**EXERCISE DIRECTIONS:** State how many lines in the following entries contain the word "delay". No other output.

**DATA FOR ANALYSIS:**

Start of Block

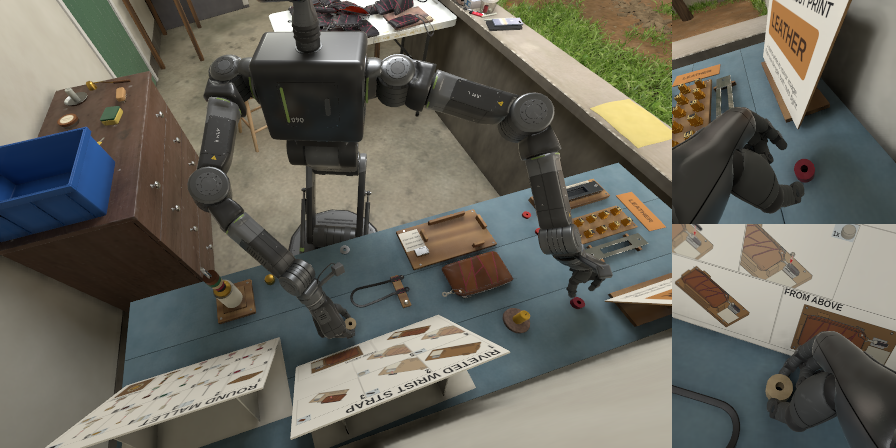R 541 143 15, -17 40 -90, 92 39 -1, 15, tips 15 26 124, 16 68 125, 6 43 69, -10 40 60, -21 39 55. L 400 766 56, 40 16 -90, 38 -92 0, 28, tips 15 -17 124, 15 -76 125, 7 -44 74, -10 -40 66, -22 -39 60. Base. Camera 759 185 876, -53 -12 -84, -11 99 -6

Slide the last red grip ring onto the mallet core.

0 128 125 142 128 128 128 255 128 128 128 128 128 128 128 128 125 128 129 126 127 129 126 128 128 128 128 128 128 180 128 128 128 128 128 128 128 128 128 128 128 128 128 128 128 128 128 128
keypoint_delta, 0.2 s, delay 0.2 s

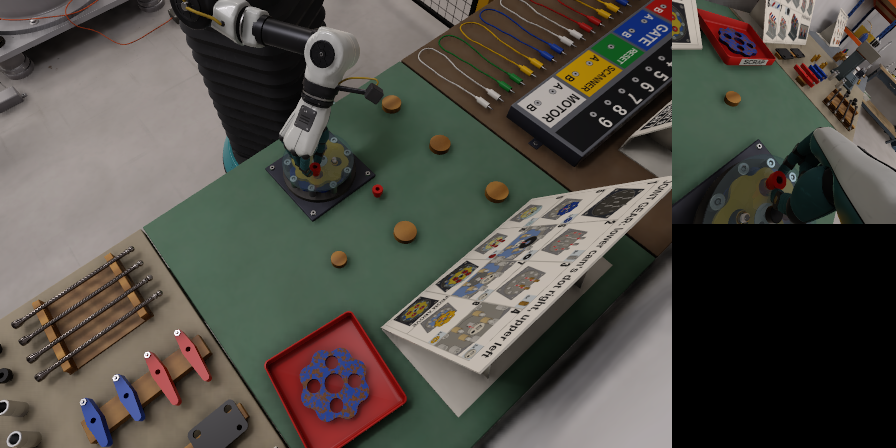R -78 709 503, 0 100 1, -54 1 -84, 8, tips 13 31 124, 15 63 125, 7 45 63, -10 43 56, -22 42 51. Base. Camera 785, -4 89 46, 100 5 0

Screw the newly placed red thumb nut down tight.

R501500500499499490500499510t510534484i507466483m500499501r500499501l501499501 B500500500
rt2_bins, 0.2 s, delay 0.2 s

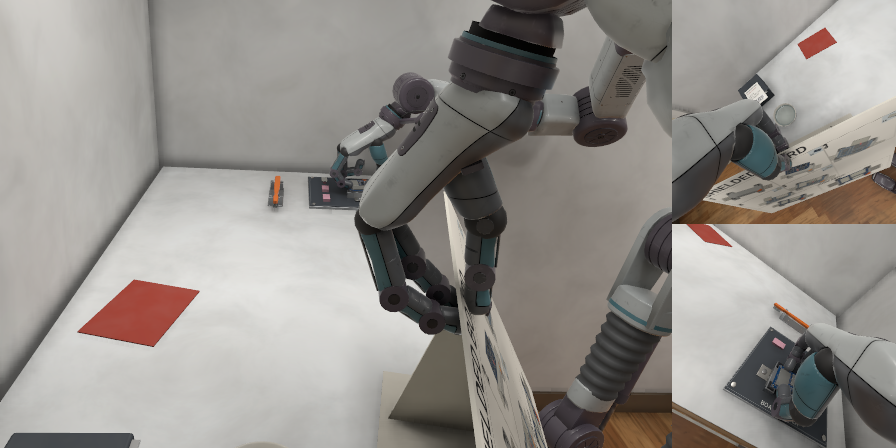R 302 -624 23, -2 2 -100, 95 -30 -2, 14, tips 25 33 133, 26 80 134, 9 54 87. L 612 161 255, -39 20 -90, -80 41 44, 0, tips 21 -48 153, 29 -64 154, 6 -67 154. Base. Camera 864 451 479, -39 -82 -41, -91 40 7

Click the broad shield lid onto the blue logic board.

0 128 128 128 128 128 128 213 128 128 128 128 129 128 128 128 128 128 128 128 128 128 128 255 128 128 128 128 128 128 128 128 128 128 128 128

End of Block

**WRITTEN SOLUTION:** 2